The range of 'p' is indeed not known (we only represent integer bound ranges).
You seem to want the range of p - &d[0] here, something that is not present
in the IL.
>>
>> stopping review here noting that other parts of the compiler
>> split constant parts from variable parts and it looks like this is
>> what you want to do here? That is, enhance
>>
>> static vec<unsigned HOST_WIDE_INT> object_sizes[4];
>>
>> and cache a SSA-NAME, constant offset pair in addition? Or just a range
>> (range of that SSA name + offset), if that's good enough -- wait, that's
>> what you get from get_range_info!
>
>
> I agree that storing the offsets could be an enhancement to consider.

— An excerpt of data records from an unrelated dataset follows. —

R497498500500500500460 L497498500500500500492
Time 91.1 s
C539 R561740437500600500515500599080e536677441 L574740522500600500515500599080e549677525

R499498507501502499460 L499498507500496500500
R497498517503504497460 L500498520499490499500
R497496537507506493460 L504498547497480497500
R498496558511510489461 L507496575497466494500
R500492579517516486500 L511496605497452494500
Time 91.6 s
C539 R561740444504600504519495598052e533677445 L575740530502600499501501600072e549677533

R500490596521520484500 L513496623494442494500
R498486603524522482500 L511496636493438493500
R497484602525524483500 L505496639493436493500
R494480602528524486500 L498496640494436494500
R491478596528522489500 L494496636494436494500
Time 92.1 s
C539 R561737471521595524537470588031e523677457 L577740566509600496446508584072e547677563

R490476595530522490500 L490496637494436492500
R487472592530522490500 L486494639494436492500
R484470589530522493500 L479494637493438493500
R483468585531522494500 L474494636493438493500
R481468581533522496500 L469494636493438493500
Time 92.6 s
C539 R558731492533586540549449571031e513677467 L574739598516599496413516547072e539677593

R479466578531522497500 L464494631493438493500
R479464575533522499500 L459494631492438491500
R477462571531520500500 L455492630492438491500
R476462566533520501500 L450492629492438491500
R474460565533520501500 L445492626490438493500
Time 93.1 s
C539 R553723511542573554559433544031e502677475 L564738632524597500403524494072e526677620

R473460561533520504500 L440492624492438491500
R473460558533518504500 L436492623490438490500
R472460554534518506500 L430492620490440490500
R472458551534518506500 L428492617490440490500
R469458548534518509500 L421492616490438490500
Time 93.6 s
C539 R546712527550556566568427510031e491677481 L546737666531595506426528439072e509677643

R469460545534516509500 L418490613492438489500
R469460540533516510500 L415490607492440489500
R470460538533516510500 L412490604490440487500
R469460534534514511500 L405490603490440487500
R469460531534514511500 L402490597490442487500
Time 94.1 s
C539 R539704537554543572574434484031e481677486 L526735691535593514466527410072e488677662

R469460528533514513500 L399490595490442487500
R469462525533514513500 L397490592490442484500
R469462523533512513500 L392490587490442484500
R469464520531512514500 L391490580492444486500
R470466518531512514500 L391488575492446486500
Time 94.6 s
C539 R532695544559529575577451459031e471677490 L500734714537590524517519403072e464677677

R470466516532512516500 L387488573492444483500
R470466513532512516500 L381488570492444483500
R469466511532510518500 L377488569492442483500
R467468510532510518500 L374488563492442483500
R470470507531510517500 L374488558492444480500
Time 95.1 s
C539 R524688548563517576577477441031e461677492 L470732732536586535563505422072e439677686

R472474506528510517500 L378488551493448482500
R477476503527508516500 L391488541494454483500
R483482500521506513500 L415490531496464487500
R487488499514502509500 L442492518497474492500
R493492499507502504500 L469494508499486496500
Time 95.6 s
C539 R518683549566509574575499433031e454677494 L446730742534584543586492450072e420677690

> The patch mentions it in the FIXME part of the following comment:
>
> /* Bitmaps of variables whose object sizes have been computed without
> regard to the (non-constant) offset into them. A bit in each bitmap
> is valid only if the corresponding bit in the COMPUTED bitmap is
> non-zero (otherwise it's zero).
> FIXME: Change this to a vector of offset ranges to make it possible
> to handle cases like &A[I] + J where both I and J are non-const and
> bounded by some range. */
> static bitmap nonconst_offsets[4];
>
> It's just something I haven't had time to work on yet and with the
> close of stage 1 approaching I wanted to put out this version for
> review. Do you view this enhancement as prerequisite for approving
> the patch or is it something that you'd be fine with adding later?
I find the patch adds quite some ad-hoc ugliness to a pass that is
already complex and nearly impossible to understand.
>>
>> So I'm not sure where the whole complication in the patch comes from...
>>
>> Possibly from the fact that VRP on pointers is limited and thus &a[i] + 5
>> doesn't get you a range for i + 5?
>
>
> get_range_info doesn't accept pointers at all (perhaps that's what
> you meant by "VRP on pointers is limited"). In Gimple, &a[i] + 5
> is represented as just that (i.e., _1 = &a[i_3]; p_6 = _1 + 5;) and
> so to get the right answer for bos(&a[i] + 5) the patch jumps though
> some hoops. But again, I could very well be missing something that's
> obvious to you so if you think that's the case I'd be happy to simplify
> the code if you point me in the right direction.
Yes, get_range_info is limited. IMHO of you want to enhance object-size
to cover ranges by implicitely working on a different IL then it probably
should be re-written with that in mind. The EVRP pass provides a
good template for how to re-use the VRP machinery and decomposing
the lattice a bit further into BASE + range shouldn't be difficult.
I'm leaving it to others if we have to have this improvement for GCC 7
(bos has its own share of know issues besides missing features).
Richard.
>
> Martin